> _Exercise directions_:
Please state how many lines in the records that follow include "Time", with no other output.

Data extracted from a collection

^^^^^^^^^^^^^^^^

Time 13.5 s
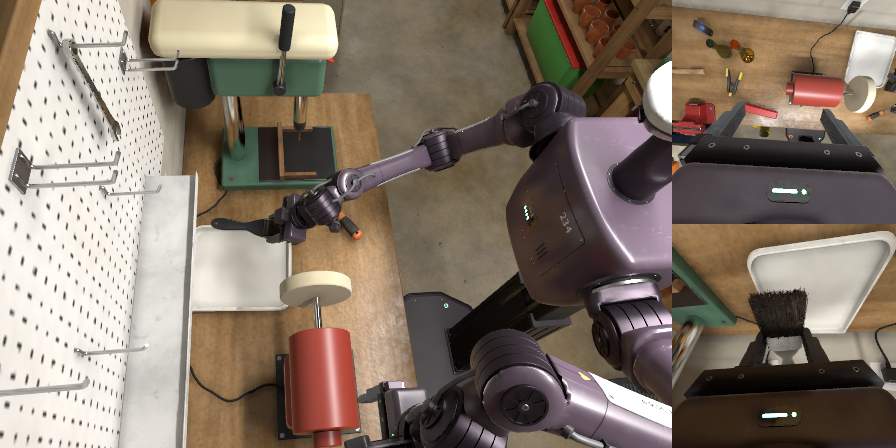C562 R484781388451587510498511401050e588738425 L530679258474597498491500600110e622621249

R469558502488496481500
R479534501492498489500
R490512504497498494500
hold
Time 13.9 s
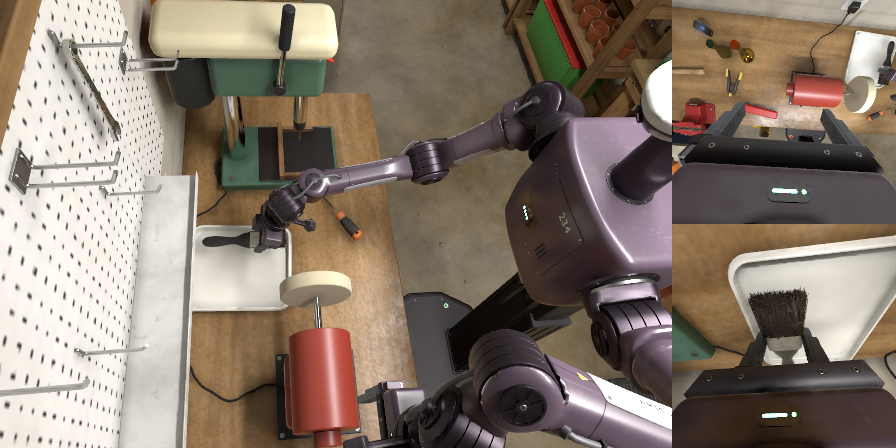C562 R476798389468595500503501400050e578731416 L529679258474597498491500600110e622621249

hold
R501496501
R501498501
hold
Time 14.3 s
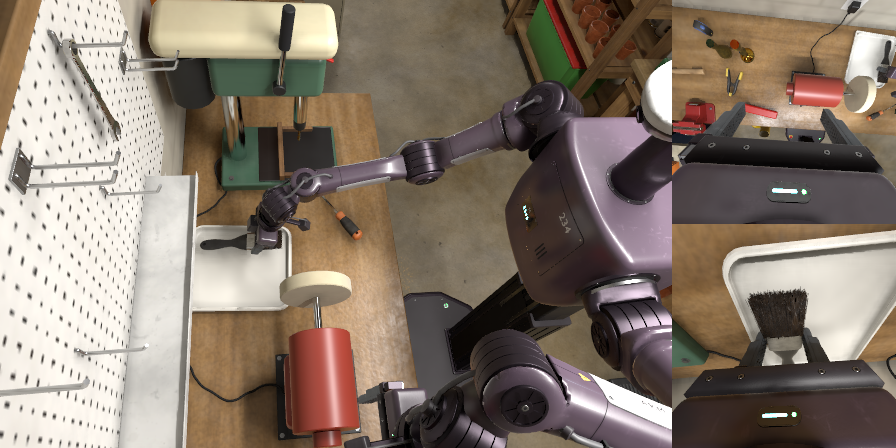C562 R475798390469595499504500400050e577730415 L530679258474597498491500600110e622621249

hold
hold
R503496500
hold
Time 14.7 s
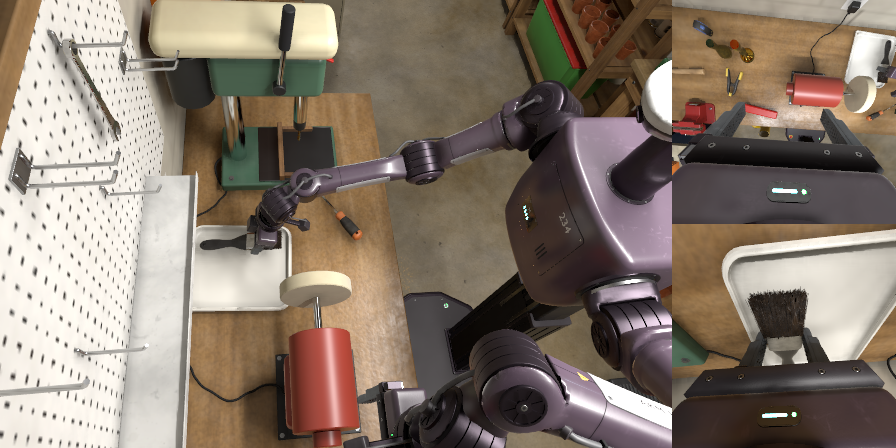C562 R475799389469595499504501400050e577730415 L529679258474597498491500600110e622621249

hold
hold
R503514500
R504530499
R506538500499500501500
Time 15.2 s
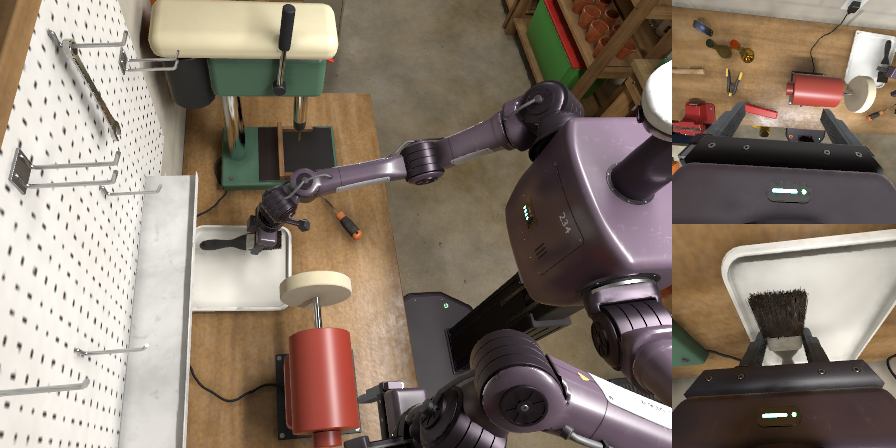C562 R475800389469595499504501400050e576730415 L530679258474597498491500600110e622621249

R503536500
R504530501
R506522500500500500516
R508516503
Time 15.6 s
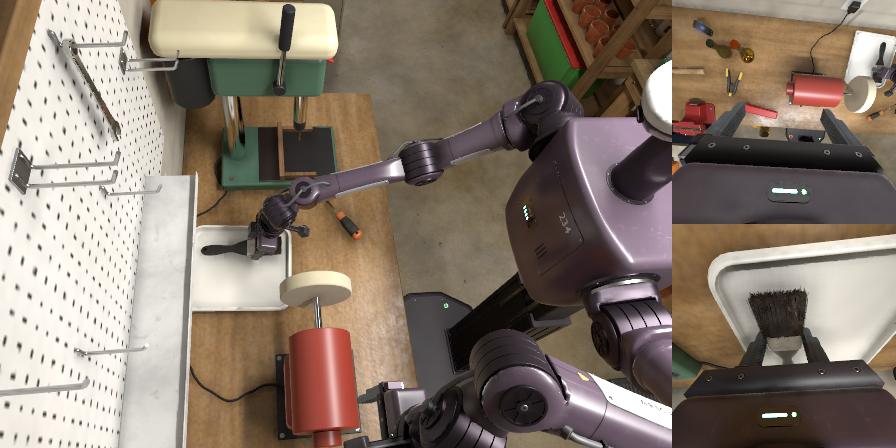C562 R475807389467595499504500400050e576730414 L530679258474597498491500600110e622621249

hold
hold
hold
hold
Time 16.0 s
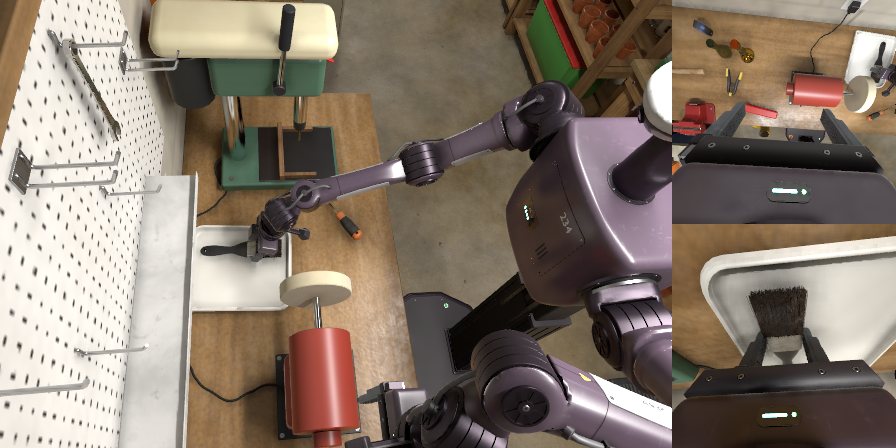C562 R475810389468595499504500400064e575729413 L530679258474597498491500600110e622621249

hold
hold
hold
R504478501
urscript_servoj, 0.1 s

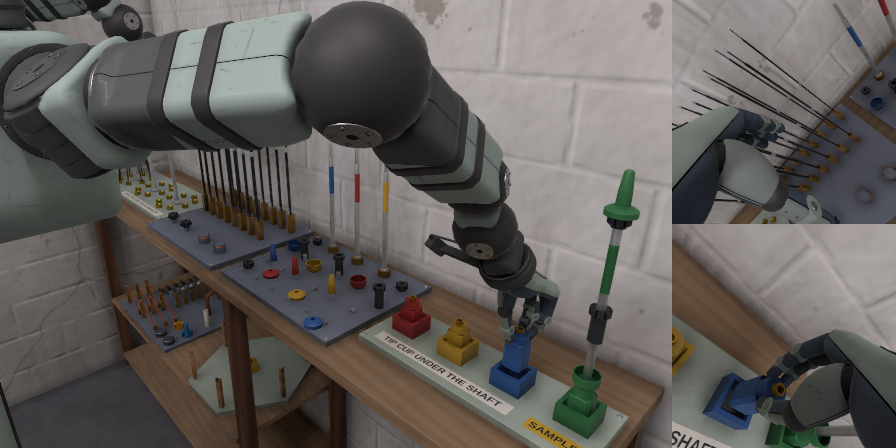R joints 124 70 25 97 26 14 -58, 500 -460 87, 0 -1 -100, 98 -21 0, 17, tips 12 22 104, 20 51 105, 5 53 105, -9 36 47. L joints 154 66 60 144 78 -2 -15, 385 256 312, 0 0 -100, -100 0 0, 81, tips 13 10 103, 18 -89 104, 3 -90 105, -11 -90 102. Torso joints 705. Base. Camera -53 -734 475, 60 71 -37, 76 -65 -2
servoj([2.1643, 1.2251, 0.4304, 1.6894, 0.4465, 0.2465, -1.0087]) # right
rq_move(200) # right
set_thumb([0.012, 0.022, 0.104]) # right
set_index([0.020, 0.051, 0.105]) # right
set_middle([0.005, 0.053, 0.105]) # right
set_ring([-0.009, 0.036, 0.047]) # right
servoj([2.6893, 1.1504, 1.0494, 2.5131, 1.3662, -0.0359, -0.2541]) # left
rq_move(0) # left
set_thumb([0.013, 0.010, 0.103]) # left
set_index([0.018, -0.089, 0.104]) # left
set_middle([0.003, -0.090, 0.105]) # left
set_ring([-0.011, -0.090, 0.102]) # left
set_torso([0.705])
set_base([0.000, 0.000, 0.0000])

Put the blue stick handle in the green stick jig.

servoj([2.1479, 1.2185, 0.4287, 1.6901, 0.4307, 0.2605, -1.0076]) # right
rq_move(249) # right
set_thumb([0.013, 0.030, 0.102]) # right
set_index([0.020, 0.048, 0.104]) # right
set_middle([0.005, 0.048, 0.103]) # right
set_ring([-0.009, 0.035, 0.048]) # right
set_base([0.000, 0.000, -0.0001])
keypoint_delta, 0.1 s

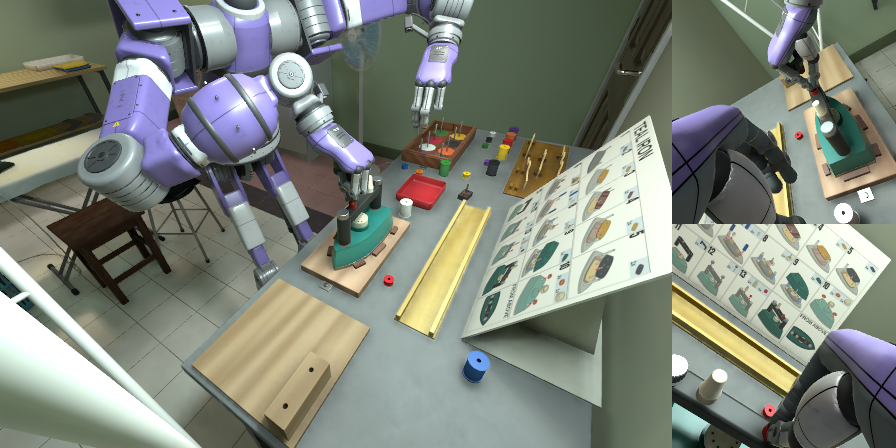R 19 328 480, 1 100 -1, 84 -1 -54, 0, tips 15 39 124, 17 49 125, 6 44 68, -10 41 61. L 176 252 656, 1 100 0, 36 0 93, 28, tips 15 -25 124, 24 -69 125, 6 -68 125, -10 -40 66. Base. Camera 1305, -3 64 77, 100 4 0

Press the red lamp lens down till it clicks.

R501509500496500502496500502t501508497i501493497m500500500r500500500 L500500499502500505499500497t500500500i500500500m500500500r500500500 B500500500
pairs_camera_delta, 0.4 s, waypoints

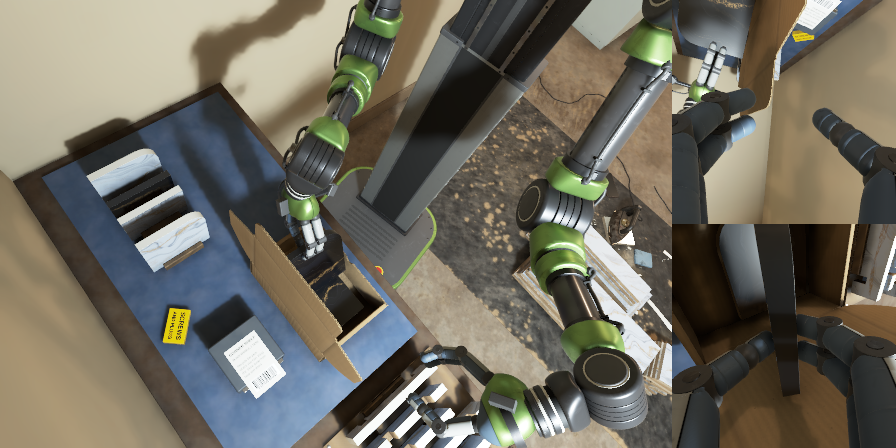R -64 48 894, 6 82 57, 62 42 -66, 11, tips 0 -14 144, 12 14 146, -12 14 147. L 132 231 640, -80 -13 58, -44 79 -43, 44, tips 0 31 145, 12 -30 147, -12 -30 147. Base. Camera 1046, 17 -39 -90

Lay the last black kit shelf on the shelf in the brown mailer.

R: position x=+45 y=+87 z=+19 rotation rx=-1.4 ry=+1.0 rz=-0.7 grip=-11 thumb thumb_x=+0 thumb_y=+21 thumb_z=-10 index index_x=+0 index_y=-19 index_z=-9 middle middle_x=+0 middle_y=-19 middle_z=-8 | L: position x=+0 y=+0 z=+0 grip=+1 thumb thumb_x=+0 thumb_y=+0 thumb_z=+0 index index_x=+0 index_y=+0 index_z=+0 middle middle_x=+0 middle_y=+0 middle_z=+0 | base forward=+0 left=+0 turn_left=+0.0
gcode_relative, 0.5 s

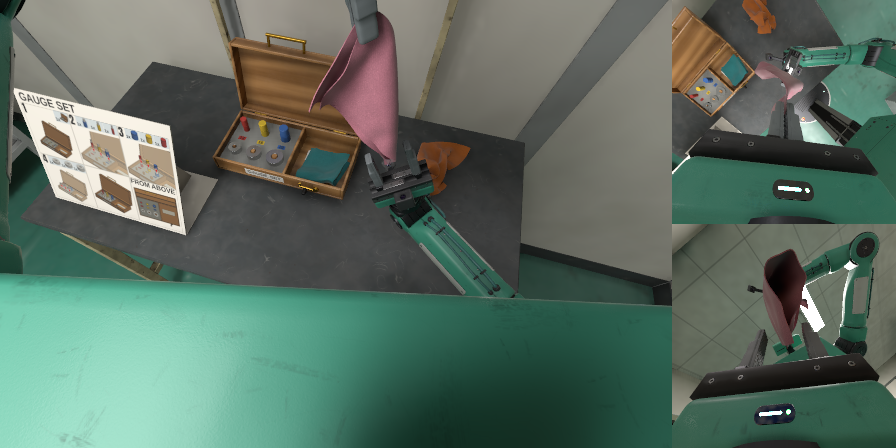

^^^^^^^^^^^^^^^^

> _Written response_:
7